2 a.m. last Sunday by an ear-splitting  siren going off in my dining room.

Although it had been silent all day, my CO/natural gas detector was once again howling and flashing a blue light, indicating a gas leak.

A red light, identifying carbon monoxide, would have sent me scurrying out the door, dialling 911 on the way.

But in this case, for the second night in a row, I unplugged the device, frantically wrapped it in a bath towel and stuffed it to the bottom of my laundry hamper to muffle the noise, in an effort to spare my poor neighbours.

Then I sniffed the air throughout my condo and once again detected . . .  nothing.

There was no smell of rotten eggs to indicate that my natural gas fireplace was leaking any of the highly combustible fuel, never mind that I had   shut off the gas at the first sign of trouble the night before.

Unlike the first night’s frantic  scramble, which came just before 5 a.m., this time, I couldn’t just stay up, huddled under a blanket with all the windows   open, so I ventilated the place as best I dared in the middle of the night and went back to bed.

I’d waited all day Saturday for a return call from a fireplace serviceman that never came, so first thing in the morning, I swallowed my pride and called the Fortis emergency line.

Apologetically, I explained that although I didn’t think any lives were in imminent danger, I had no idea why  my alarm kept sounding. He agreed it was a mystery and sent out a tech, who quickly diagnosed the problem — a dead battery.

Huh. A battery back-up. Who knew?

And, unlike me, it probably didn’t die of embarrassment.

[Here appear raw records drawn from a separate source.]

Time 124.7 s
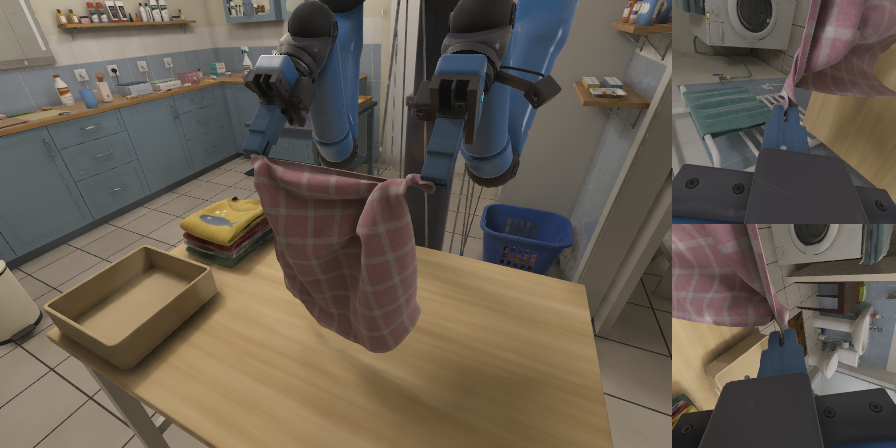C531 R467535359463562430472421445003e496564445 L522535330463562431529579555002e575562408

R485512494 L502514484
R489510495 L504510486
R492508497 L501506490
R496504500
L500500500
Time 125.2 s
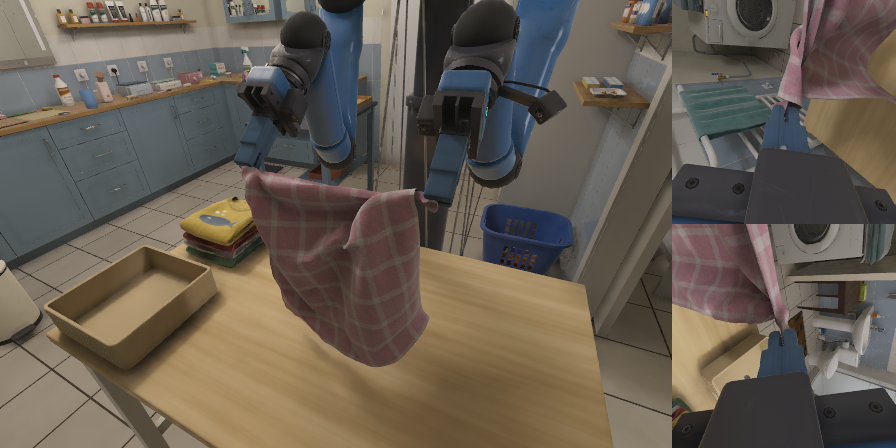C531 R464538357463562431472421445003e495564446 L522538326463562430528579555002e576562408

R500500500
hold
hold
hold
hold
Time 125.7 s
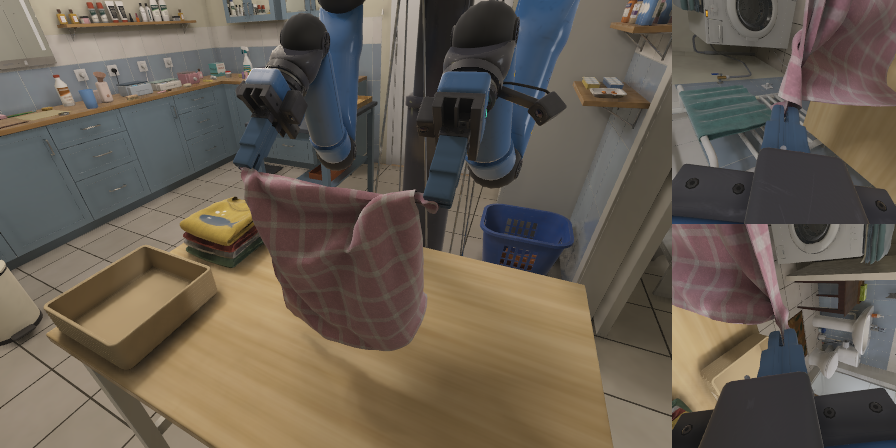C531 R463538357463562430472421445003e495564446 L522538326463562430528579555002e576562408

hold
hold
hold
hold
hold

After testing the air and assuring me all was well, this very understanding man then gave me an informative tour of my fireplace, explaining what signs to look for if I ever again suspected it was trying to kill me.

You’d suppose I’d have learned my lesson after the same thing happened a few years earlier with an alarm system that I’d never used — and therefore had never bothered to learn to deactivate.

Its back-up battery died, setting it off (you guessed it) in the middle of the night. After frantically pushing all the buttons on the keypad a dozen times or so, to no avail, I was eventually forced to pull the siren itself out of the wall — Incredible Hulk-style — bringing with it several inches of drywall.

It’s amazing the strength you can conjure at 4 a.m. when you’re convinced your upstairs neighbour will be down to murder you at any moment.

But this time, there had been no warning chirps or blinking lights to indicate anything was amiss.

Why it couldn’t just tell me it needed a fresh battery instead of faking a gas leak, I’ll never know, but consider it a lesson learned.

From now on, when it comes to smoke and gas detectors,  I’ll endeavour to be that one neighbour who remembers to regularly change the batteries, and the one who (pride be damned) makes the right phone call the first time.